When you have Alshon Jeffery, Jason Peters, and DeSean Jackson (who has missed 24 of 32 games since returning to the Eagles) making a combined $22.1 million, all are at or above 30 years old, and missing multiple games due to nagging injury, that is a philosophical roster building issue. Roseman himself acknowledges this.
“As much as there’s a little voice inside of your head that said, you know, now is probably the right time to change it, I think that’s my responsibility that I didn’t really listen to that as much as possible and now we’re in the situation we are in now where change is necessary and change is inevitable to this roster,” Roseman said in the end of the year press meeting.
The sentiments expressed in that statement mirror the entire organization: Still hanging on to 2017.
And it’s seen everywhere. That success was there (In 2017). The level of comfortability was there (In 2017). People telling them how great they were, was there (that includes the Quarterback). And since that period of time (2017), they’ve struggled. Things haven’t been comfortable.
And looking at Jeffrey Lurie, it’s that level of comfortability that has led to him letting this go on. Roseman is a Joe Banner protégé. When Lurie purchased the Eagles in 1994, Joe Banner was his first GM hire and the second was Roseman who he’s been with ever since. That level of comfort Lurie feels with Roseman has, in my opinion, clouded his judgement and blocked an objective view of the reality of this football team.
Pederson and Roseman can go back and forth on who’s to blame, as it has been reported that they are, but there’s no one person to blame. The entire operation has failed.

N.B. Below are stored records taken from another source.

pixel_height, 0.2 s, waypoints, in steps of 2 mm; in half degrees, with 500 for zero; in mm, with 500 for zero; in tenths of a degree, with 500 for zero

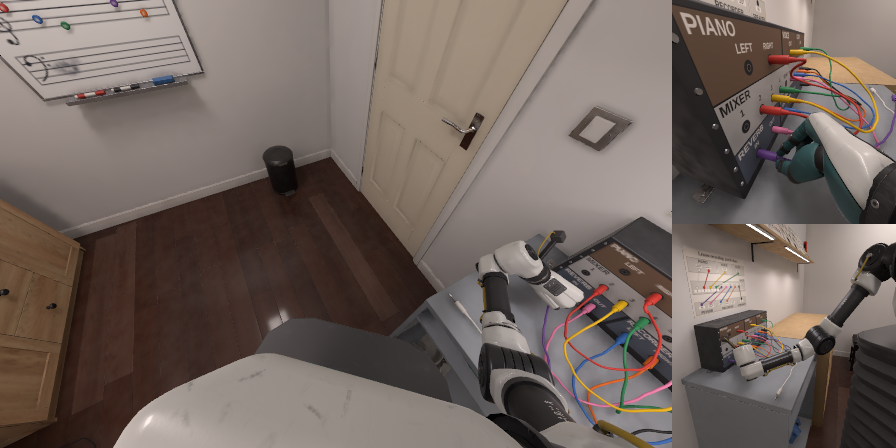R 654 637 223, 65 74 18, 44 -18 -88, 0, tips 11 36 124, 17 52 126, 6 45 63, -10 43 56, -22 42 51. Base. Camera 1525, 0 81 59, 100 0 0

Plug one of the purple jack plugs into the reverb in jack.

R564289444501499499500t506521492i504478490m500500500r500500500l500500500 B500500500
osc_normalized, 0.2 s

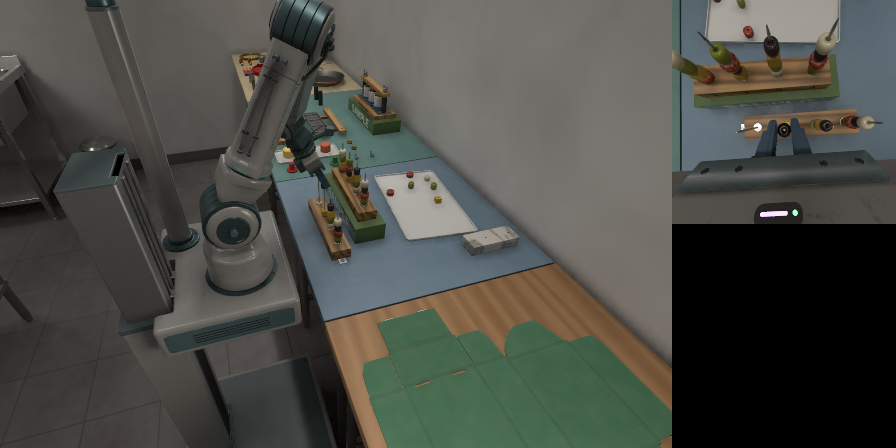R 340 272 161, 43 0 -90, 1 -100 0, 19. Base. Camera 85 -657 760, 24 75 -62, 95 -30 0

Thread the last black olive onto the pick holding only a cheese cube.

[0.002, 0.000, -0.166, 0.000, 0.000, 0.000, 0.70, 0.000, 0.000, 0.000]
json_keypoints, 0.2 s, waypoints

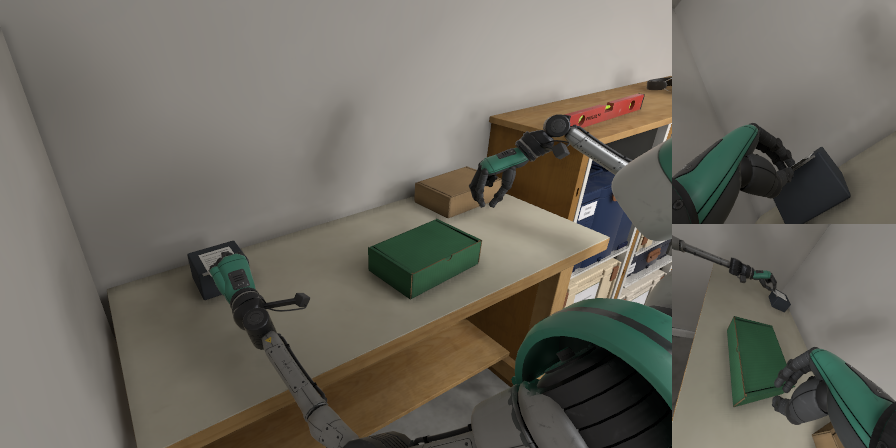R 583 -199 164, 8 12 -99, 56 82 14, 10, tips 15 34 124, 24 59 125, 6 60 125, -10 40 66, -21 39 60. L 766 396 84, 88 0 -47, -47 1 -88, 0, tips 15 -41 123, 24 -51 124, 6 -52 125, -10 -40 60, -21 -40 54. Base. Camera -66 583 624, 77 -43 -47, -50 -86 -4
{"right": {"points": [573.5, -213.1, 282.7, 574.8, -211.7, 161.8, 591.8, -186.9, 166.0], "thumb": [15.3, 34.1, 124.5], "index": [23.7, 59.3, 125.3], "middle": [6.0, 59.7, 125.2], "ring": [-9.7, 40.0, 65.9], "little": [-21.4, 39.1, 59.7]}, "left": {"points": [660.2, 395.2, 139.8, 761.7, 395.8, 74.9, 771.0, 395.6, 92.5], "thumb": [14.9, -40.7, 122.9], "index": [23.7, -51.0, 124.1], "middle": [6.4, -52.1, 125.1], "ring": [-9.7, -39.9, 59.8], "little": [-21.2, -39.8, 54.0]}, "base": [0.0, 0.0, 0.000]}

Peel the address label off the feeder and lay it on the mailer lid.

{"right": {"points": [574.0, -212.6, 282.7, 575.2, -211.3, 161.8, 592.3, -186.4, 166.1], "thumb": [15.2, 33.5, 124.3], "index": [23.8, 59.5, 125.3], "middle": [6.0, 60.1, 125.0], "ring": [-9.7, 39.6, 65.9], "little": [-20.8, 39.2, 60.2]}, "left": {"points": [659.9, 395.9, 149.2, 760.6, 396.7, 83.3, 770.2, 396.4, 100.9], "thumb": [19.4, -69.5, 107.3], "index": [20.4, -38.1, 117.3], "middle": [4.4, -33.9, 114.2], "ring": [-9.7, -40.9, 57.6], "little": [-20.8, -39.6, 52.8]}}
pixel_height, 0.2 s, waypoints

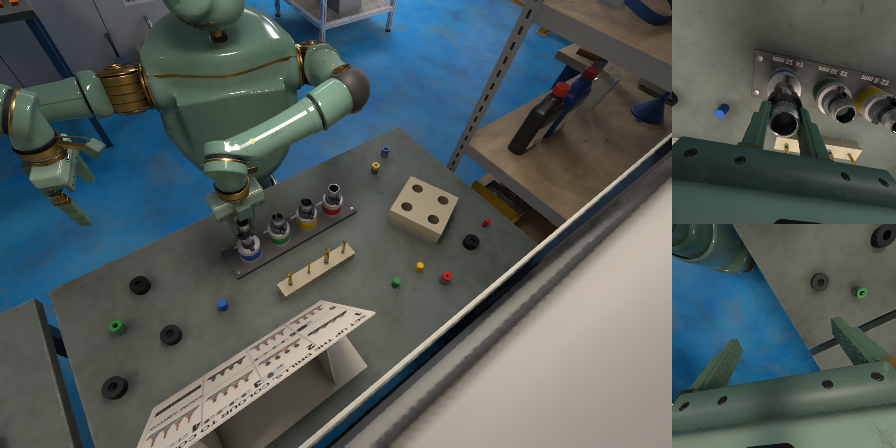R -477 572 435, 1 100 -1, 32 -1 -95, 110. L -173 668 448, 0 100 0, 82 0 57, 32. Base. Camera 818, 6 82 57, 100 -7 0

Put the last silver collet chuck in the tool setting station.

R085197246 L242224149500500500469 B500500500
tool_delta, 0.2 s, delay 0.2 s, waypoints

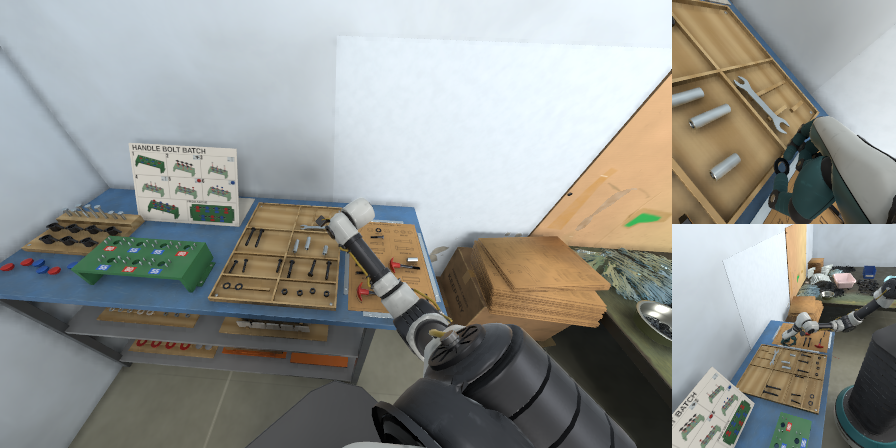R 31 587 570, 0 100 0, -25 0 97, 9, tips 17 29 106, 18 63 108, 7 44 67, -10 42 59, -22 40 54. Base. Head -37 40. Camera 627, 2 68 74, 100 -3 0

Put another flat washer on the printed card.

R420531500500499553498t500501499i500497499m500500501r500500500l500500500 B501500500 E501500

Ultimately, the Eagles as an organizational whole have no one to blame for the dysfunctional and lackluster heap that this organization has become, but themselves. There is no coherent vision to put this team back where it was 3 years ago. Sure, firing the head coach and bringing in a shiny new offensive genius may fix things in the now, but if the same decision maker is leading the front office, what really changes?
Lurie is dealing with the consequences of his own loyalty and the only fix, as it appears currently, is to rip off the bandaid and completely change the guard of this organization.